To find the second equation, this is where things get a bit tricky. There are 'x' cubic centimeters of the 80% solution (of HCI). So this means that there are 0.8x cubic centimeters of pure HCI in the first solution. Likewise, in the second solution, there are 10 cubic centimeters. Since the second solution is 20% HCI, this tells us that there is 0.2(10) cubic centimeters of pure HCI in the second solution. Now since we want the final solution to be 60% HCI, this means we're going to set the sum of 0.8x and 0.2(10) equal to 0.6y (since 0.6y is also pure HCI). 



In other words, we're going to have this second equation: {{{0.8x+0.2(10)=0.6y}}}



{{{0.8x+0.2(10)=0.6y}}} Start with the given equation.



{{{0.8x+0.2(10)=0.6(x+10)}}} Plug in {{{y=x+10}}} (the first equation)

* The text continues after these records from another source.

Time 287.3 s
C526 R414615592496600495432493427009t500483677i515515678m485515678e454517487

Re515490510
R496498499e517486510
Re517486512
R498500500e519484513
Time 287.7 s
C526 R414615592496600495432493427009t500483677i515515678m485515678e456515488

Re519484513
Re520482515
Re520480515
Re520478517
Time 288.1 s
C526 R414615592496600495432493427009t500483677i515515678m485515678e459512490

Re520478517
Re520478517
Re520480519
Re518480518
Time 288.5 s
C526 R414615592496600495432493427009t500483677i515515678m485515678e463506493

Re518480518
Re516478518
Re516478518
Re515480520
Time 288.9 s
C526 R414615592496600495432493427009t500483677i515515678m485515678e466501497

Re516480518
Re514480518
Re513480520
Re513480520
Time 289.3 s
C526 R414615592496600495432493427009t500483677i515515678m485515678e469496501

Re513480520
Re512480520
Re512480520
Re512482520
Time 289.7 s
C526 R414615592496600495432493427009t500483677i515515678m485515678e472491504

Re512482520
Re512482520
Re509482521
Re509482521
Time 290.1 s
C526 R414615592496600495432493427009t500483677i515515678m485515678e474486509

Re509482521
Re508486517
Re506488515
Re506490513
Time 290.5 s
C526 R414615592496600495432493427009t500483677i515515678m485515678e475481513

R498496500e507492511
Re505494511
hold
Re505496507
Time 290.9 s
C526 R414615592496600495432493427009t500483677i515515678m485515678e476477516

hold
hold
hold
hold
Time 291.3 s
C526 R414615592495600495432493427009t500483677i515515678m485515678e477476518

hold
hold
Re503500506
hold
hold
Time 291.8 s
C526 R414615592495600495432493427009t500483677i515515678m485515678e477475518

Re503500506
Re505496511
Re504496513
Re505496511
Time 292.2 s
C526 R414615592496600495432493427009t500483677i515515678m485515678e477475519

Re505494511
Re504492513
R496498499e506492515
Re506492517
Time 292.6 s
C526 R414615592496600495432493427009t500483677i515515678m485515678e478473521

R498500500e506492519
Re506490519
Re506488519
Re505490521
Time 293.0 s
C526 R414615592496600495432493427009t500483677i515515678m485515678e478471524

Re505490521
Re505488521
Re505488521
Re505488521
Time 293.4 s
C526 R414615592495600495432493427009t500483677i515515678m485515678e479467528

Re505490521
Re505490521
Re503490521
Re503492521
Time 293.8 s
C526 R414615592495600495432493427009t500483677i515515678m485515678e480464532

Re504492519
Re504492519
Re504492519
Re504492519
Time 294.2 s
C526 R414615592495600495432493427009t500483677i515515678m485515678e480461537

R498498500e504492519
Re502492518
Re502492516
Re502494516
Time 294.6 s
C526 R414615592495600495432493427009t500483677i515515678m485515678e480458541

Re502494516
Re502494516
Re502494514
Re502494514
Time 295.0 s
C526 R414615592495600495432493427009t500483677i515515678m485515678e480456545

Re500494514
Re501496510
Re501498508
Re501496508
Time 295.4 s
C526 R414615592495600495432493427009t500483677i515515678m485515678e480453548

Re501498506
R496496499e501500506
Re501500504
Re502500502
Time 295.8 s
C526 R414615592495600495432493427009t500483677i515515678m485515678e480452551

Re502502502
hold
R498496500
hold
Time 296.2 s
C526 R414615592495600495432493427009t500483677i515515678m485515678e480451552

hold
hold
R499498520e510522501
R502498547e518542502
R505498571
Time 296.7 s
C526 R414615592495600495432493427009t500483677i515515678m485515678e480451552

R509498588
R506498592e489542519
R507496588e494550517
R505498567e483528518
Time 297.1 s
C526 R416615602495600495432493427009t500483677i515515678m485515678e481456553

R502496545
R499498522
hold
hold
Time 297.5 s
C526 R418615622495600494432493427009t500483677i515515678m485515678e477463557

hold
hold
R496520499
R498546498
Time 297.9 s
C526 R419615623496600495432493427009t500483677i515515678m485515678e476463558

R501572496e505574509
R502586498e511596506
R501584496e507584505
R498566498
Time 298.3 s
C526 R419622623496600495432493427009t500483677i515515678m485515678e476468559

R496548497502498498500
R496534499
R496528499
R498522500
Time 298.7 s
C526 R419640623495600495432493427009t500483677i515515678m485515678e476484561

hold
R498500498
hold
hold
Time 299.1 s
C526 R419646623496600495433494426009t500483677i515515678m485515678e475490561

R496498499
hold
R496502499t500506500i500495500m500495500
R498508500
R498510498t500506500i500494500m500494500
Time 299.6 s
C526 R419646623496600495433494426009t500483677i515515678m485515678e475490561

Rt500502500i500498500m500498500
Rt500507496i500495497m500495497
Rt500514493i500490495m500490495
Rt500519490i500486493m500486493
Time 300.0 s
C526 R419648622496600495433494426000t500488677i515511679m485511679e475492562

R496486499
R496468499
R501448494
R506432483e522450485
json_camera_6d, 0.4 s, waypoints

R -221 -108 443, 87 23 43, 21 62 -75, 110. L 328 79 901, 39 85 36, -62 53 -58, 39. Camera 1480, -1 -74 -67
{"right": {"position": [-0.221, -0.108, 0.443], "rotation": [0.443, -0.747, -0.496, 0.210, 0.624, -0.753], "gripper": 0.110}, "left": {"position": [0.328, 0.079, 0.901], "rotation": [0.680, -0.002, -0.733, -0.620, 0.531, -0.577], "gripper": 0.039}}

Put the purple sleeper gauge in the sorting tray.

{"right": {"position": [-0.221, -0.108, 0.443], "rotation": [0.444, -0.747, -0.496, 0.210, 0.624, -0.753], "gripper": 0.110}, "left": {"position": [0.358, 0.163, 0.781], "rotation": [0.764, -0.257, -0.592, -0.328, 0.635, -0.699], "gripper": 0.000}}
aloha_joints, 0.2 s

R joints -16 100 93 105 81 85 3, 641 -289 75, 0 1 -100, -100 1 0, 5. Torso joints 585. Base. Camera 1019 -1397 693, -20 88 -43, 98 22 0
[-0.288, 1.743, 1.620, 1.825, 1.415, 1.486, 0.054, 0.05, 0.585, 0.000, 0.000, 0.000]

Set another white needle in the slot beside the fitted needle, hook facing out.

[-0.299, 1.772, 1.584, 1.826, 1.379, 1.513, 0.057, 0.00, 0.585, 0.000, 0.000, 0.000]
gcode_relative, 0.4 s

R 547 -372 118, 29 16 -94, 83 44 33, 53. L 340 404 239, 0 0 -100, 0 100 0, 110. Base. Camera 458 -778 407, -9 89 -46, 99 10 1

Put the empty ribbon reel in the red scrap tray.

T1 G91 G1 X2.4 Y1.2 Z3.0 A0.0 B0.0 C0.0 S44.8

{{{0.8x+0.2(10)=0.6x+0.6(10)}}} Distribute



{{{0.8x+2=0.6x+6}}} Multiply



{{{8x+20=6x+60}}} Multiply EVERY term by 10 to move the decimal points one spot to the right. This will make every value a whole number.



{{{8x=6x+60-20}}} Subtract {{{20}}} from both sides.



{{{8x-6x=60-20}}} Subtract {{{6x}}} from both sides.



{{{2x=60-20}}} Combine like terms on the left side.



{{{2x=40}}} Combine like terms on the right side.



{{{x=(40)/(2)}}} Divide both sides by {{{2}}} to isolate {{{x}}}.



{{{x=20}}} Reduce.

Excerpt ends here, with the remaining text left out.